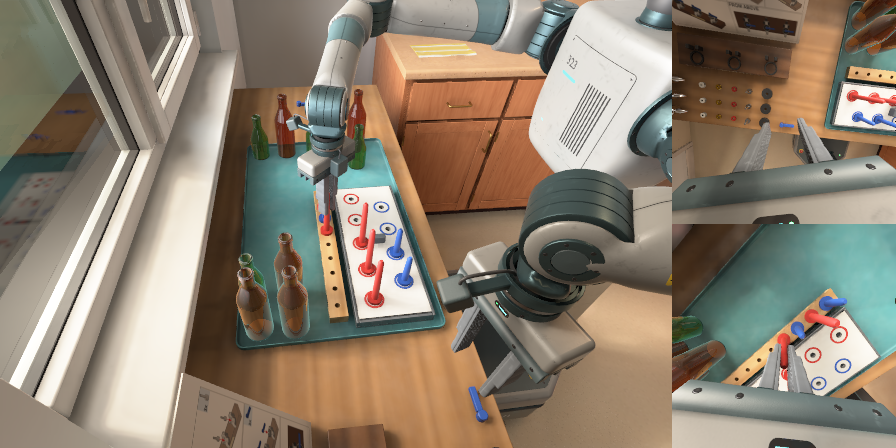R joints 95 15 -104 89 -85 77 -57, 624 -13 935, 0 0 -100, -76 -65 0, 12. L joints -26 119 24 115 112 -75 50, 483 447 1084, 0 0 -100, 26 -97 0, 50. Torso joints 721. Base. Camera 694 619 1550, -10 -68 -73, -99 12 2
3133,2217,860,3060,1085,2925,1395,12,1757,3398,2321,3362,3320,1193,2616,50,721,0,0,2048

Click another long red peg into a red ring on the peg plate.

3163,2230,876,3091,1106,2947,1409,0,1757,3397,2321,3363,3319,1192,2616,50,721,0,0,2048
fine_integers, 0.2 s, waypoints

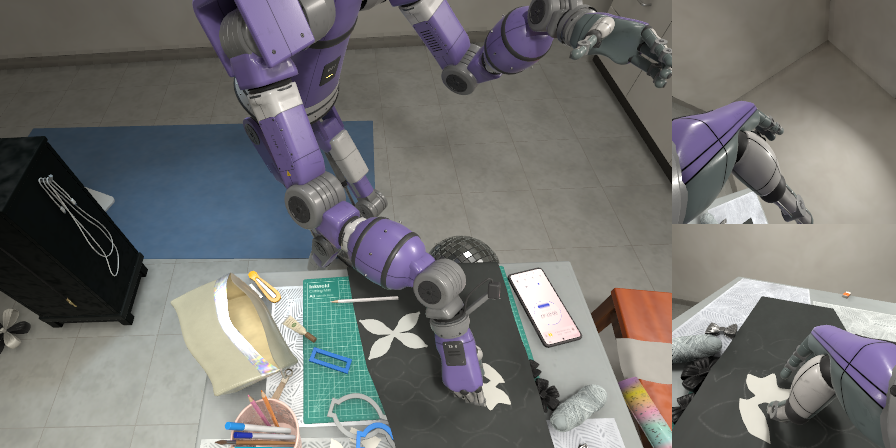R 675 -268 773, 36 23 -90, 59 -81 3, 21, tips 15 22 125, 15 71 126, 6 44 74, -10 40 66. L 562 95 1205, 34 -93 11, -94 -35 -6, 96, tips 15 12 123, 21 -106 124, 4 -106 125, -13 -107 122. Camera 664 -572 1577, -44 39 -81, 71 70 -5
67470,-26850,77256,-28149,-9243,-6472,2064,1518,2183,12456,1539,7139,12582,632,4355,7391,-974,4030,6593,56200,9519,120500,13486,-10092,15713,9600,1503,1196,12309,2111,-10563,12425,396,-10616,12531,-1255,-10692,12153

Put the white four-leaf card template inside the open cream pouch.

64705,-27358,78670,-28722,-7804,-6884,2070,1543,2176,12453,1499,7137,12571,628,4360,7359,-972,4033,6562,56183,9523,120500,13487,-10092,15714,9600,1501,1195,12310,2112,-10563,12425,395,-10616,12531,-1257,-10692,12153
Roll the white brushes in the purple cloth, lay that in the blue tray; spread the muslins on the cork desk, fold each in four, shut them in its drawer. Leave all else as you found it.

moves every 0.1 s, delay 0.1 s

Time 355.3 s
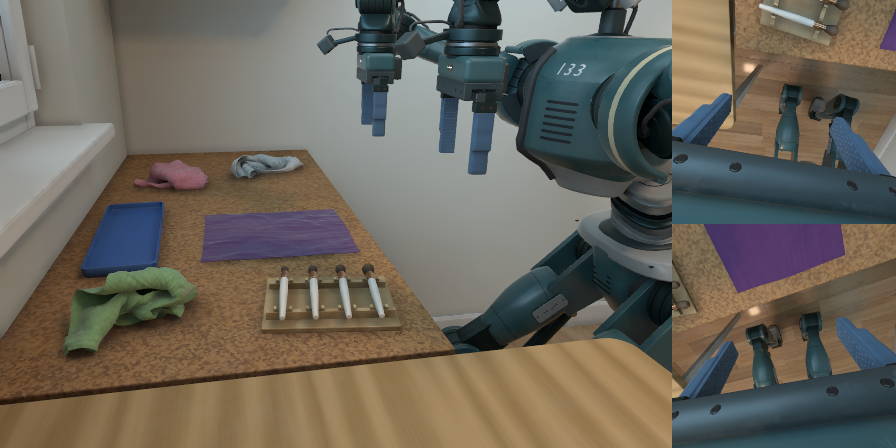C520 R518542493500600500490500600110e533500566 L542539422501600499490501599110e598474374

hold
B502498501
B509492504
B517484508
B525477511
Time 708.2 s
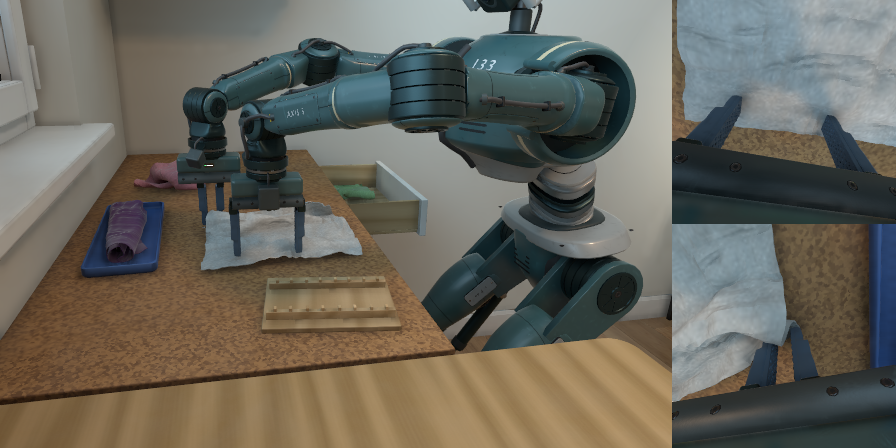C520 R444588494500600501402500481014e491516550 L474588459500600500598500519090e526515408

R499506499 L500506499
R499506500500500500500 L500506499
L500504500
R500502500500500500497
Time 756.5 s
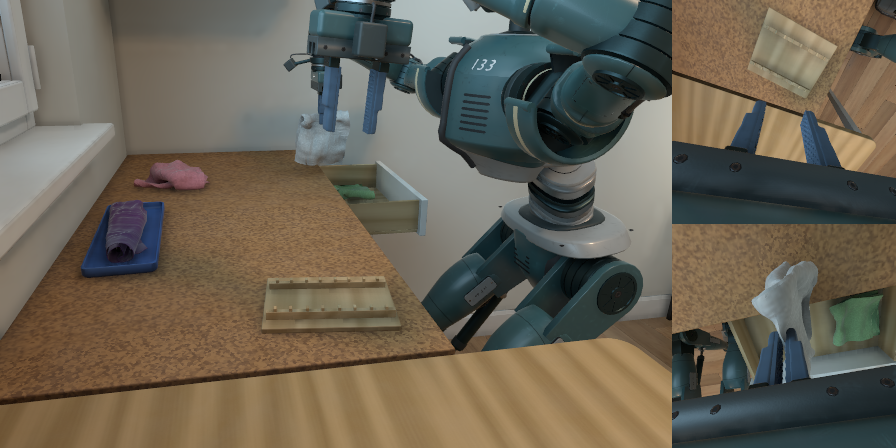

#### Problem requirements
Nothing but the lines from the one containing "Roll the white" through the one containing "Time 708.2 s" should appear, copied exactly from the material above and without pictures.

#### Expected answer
Roll the white brushes in the purple cloth, lay that in the blue tray; spread the muslins on the cork desk, fold each in four, shut them in its drawer. Leave all else as you found it.

moves every 0.1 s, delay 0.1 s

Time 355.3 s
C520 R518542493500600500490500600110e533500566 L542539422501600499490501599110e598474374

hold
B502498501
B509492504
B517484508
B525477511
Time 708.2 s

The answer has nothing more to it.